5 Feet of Fury

Rick McGinnis’ obit for Rob Ford, at blogTO

Rick McGinnis writes (read the whole thing):

He may never be commemorated with a statue or have a park named after him, but Rob Ford, who died today, left as much of a mark on Toronto as Allan Lamport, Nathan Phillips or Mel Lastman. (…)

Just as his election revealed a deeply polarized city, roughly divided along the borders of the old city and its recently amalgamated suburbs, Ford’s drive to reduce city expenditures at all costs provoked heated arguments inside and outside council chambers about just what a municipal government should and shouldn’t pay for.

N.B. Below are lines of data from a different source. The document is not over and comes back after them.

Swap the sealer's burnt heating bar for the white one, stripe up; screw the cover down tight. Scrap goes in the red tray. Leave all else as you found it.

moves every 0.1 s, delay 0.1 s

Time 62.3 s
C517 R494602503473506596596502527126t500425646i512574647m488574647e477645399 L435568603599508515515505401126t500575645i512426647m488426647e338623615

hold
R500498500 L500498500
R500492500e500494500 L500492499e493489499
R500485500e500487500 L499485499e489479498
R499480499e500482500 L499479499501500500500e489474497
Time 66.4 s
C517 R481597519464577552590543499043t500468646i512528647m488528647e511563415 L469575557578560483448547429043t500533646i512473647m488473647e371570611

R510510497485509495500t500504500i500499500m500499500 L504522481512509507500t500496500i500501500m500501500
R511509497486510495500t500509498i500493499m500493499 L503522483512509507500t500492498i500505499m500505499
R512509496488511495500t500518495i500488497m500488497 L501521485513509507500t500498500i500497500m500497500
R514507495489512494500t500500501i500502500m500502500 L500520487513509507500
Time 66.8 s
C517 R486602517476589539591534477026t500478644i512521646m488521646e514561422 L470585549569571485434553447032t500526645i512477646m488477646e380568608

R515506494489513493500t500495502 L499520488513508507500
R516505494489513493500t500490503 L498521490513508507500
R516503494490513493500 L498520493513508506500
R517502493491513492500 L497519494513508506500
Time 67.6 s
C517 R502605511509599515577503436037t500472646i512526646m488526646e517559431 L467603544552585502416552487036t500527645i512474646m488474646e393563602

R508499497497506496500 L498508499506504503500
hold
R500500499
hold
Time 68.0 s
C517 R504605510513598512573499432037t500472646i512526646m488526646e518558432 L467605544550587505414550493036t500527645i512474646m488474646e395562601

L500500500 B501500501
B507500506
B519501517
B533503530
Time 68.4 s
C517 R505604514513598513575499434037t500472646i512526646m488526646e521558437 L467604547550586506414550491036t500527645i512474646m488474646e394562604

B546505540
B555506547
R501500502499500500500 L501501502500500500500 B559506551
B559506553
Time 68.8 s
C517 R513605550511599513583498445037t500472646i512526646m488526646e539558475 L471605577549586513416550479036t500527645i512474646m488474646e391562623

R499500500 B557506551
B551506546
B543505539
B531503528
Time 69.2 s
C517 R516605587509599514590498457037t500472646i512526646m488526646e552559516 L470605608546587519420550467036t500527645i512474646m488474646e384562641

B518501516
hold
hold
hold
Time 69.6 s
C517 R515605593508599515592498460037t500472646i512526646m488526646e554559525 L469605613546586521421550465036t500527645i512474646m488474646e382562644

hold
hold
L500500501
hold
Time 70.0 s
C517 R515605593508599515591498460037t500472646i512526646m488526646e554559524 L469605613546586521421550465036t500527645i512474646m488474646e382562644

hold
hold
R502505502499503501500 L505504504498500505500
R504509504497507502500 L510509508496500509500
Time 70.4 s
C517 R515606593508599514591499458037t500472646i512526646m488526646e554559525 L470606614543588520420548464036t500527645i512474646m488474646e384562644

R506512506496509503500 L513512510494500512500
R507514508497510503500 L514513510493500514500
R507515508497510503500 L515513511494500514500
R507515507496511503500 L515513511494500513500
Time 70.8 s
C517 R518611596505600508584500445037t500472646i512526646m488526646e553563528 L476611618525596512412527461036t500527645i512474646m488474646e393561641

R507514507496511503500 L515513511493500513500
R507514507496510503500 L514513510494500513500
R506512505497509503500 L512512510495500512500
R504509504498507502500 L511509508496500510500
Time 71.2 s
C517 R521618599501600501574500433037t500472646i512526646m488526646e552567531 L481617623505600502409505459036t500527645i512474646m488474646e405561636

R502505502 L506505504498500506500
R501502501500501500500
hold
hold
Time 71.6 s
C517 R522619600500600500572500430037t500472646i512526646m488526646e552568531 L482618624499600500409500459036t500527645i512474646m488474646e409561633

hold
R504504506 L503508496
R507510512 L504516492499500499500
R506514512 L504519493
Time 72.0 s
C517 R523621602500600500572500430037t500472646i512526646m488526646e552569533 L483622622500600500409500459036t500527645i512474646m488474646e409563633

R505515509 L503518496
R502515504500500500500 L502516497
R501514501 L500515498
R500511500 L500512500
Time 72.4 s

Those debates had been going on for decades, and they might have remained relatively polite if not for Mayor Ford’s brash, even boorish personality, which seemed to amplify the rhetoric and encourage his supporters and detractors to be as hyperbolic as the mayor himself.

The first of Ford’s cancer diagnoses took him out of a mayoral race that probably would have seen him win re-election, in spite of everything that happened in the previous four years, and Toronto voters can confidently say that they have firsthand experience with the sort of intensely polarized politics that seems to gone nationwide south of the border.

At least ten books have been written about Rob Ford so far; it’s hard to imagine the same thing happening to any of his predecessors – or his successors.